«…Осенью немцы утверждали, что нас ждет под Перемышлем участь трех плевненских штурмов 1877 года с той лишь разницей, что Плевна в конце концов пала, а Перемышль так никогда и не перестанет издеваться над дерзостью московитов. Но у московитов есть Щербачевы. Все, что совершилось здесь с осени прошлого года вплоть до сегодняшнего дня, до дня капитуляции, — все это проценты с капитала, вложенного вашим превосходительством в славный ход осады. Перемышль защищался сто тридцать семь дней, то есть в два раза меньше, чем Севастополь. У австрийцев не было Корниловых, Истоминых, Нахимовых. Их военачальники не встречались со смертью на бастионах. Нами взяты в плен, кроме коменданта Кусманека и начальника гонведной дивизии Тамаши, еще семь генералов, две тысячи триста офицеров, сто тринадцать тысяч нижних чинов и тысяча орудий… Любовь к дутым и ложным реляциям — наша старая болезнь. Мы заразились ею еще на Кавказе, а потом в Туркестане. Ко времени японской войны на ней создалось множество военных карьер и геройских репутаций. Теперь она расцвела махровым цветом, превратилась в эпидемию. С горечью признаюсь, что в селивановской армии больше не говорят о вас. И уж само собой разумеется, что никому не приходит в голову вспомнить о скромном полковнике А., который, исполняя приказание генерала Щ., некогда оседлал неприступную Седлиску. За скромность иногда уважают, иногда презирают! Это зависит от умения быть скромным. Я спрашиваю судьбу: где справедливость? Она отвечает: в твоем убеждении, в твоей внутренней правоте. Так ли это, ваше превосходительство? И не следует ли судьбе несколько больше считаться с нашими реальными интересами?..»

Азанчеев запечатал письмо. Потом перечитал обширную докладную записку, адресованную в Главное артиллерийское управление.

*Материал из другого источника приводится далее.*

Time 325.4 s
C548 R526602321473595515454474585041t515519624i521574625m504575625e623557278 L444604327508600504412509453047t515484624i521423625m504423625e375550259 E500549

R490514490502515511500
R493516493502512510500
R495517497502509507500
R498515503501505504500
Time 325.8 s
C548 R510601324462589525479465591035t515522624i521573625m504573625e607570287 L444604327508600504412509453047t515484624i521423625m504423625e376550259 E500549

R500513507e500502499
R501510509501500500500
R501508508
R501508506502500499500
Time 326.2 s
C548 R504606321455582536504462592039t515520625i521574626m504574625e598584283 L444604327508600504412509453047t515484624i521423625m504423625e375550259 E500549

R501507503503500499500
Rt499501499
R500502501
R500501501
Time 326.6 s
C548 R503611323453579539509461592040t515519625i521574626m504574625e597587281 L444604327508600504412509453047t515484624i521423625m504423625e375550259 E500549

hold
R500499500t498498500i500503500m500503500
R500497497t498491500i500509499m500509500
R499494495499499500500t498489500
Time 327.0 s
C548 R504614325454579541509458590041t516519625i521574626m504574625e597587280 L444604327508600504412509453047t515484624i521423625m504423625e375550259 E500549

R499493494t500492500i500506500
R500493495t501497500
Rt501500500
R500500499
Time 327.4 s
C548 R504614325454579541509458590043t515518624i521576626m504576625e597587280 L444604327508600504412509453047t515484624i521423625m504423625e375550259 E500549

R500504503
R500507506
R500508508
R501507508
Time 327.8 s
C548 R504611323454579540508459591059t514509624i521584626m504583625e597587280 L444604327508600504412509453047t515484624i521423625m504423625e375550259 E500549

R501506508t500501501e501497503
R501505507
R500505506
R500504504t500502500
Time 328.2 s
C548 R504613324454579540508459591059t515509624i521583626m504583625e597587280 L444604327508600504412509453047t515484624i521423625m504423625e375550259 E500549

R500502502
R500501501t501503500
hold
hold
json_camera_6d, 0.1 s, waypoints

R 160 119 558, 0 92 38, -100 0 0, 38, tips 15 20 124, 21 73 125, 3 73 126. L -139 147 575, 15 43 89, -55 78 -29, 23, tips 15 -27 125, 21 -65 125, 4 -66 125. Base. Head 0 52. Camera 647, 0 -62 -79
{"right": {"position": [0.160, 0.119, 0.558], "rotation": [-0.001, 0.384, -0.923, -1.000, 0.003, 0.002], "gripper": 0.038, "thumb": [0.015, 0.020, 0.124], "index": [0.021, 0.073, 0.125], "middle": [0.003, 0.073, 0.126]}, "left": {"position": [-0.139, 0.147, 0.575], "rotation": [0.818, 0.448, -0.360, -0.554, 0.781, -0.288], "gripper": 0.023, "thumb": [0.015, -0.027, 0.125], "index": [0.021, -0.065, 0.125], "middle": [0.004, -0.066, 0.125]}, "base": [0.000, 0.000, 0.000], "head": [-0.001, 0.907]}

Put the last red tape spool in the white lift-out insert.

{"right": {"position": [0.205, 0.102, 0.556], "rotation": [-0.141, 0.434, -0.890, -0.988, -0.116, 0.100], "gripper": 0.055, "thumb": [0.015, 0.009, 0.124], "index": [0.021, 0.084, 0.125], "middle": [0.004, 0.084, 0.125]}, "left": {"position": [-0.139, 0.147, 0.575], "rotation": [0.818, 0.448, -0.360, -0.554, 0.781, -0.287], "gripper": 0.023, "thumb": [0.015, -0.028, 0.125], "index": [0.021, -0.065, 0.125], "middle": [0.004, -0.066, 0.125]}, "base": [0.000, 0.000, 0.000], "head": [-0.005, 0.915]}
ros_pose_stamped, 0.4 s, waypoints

В записке излагались детально разработанные предложения по использованию легкой артиллерии для подготовки атаки укрепленных позиций. «Как атаковать позицию противника за четырьмя рядами проволочных заграждений, — писал Азанчеев, — об этом у нас не знают ни в дивизиях и полках, ни в корпусных и армейских штабах. Резать проволоку ножницами? Но колючую проволоку резать ножницами легко только на саперных полигонах, а под ружейным и пулеметным огнем это значительно труднее. Гранаты?..» Тут, ссылаясь на удачный опыт последних карпатских боев, когда наши батареи рвали австрийскую проволоку гранатами, Азанчееву следовало бы упомянуть и о военном инженере капитане Карбышеве, от которого эта новость пришла к Азанчееву. Но в его записке стояло другое: «На изложенное прошу смотреть, как на естественный вывод из боевых наблюдений офицера генерального штаба, связанных преимущественное блокадой крепости Перемышль». Азанчеев исправил в записке несколько знаков препинания, подписал ее, запечатал и улыбнулся: «Слава… Что такое слава? Маленькая, голодная лгунья, которую надо кормить умно написанными бумагами. Вот и… ха-ха-ха!»

* * *

Обстрел перевязочного пункта, последовавшие за тем суматоха и артиллерийская дуэль сделали то, что Лабунскому не успели откромсать ноги. Так он и прибыл во львовский госпиталь с обеими ногами, но в страшнейшем жару и полном беспамятстве.

Госпиталь помещался на улице Шептицкого, в одноэтажном красивом особняке. Палаты своей холодной громадностью напоминали вокзальные комнаты, — такие бывают на очень больших станциях. В одну из этих палат попал Лабунский, и тут случилось необыкновенное: температура его, к общему изумлению лечебного персонала, вдруг начала падать. Открыв глаза, он долго смотрел на синие кафельные печи, а потом спросил санитара:

— Почему дверь настежь?

Действительно дверь была открыта. С этой минуты пошло на улучшение. Палатный врач Османьянц улыбался.

— Поздравляю!

— С чем?

— Да как же? Гангрена-то не состоялась!